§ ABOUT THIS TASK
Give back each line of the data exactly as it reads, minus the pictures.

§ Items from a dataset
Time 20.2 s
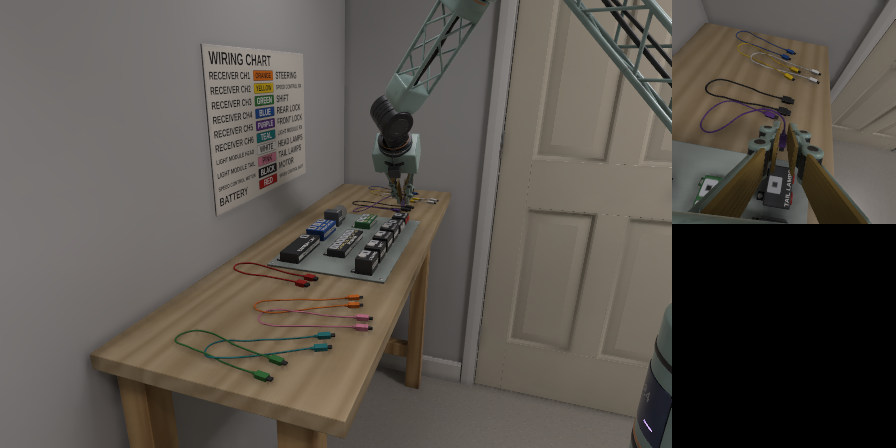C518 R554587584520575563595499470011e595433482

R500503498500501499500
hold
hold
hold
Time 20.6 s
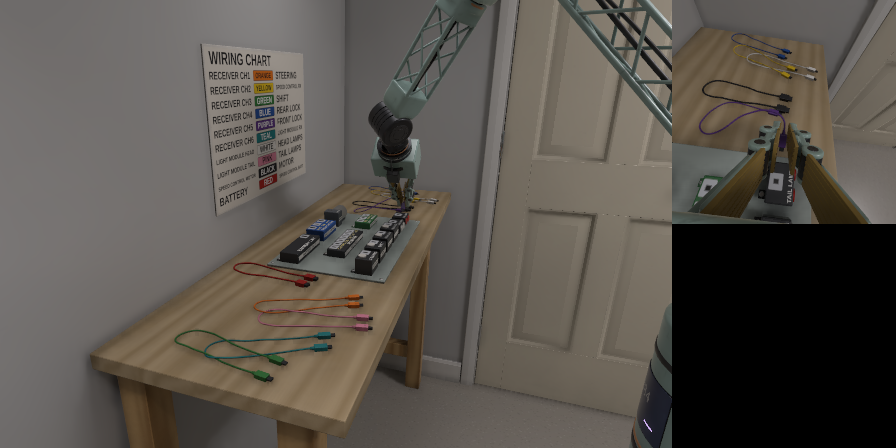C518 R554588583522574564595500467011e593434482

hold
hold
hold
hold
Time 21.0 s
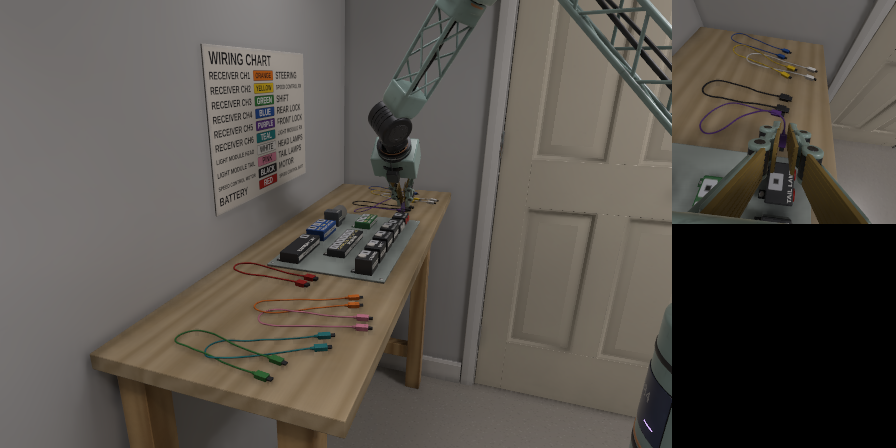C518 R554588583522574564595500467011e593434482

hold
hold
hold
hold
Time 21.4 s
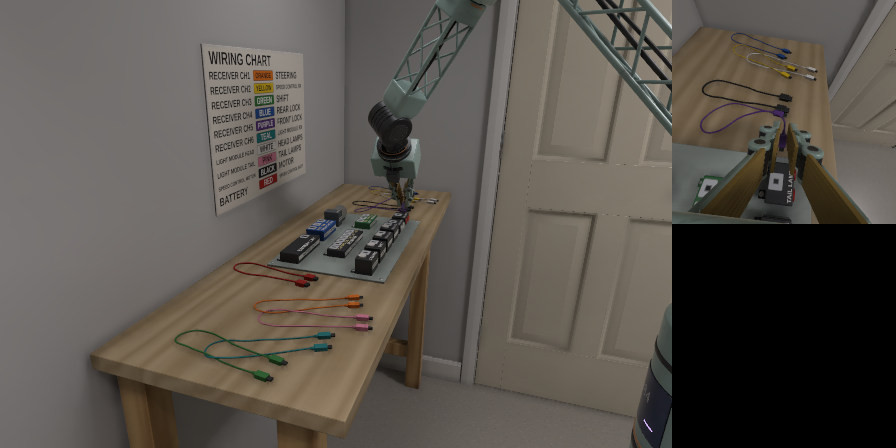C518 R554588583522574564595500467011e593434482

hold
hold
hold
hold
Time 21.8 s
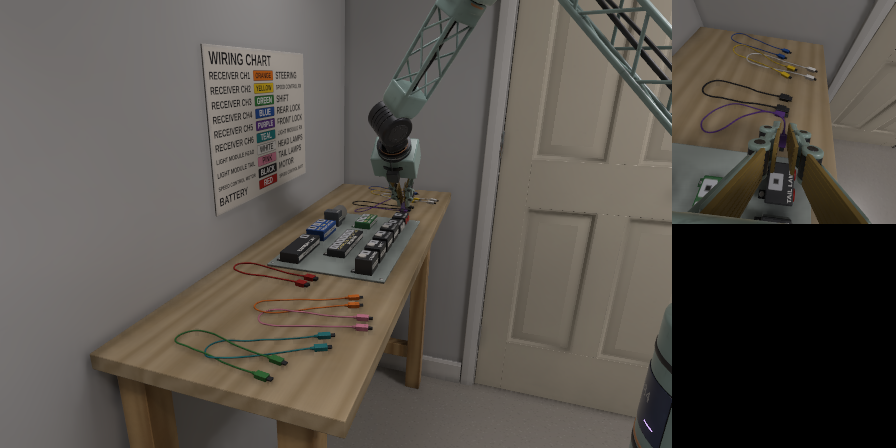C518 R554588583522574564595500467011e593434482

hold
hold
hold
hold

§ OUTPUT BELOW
Time 20.2 s
C518 R554587584520575563595499470011e595433482

R500503498500501499500
hold
hold
hold
Time 20.6 s
C518 R554588583522574564595500467011e593434482

hold
hold
hold
hold
Time 21.0 s
C518 R554588583522574564595500467011e593434482

hold
hold
hold
hold
Time 21.4 s
C518 R554588583522574564595500467011e593434482

hold
hold
hold
hold
Time 21.8 s
C518 R554588583522574564595500467011e593434482

hold
hold
hold
hold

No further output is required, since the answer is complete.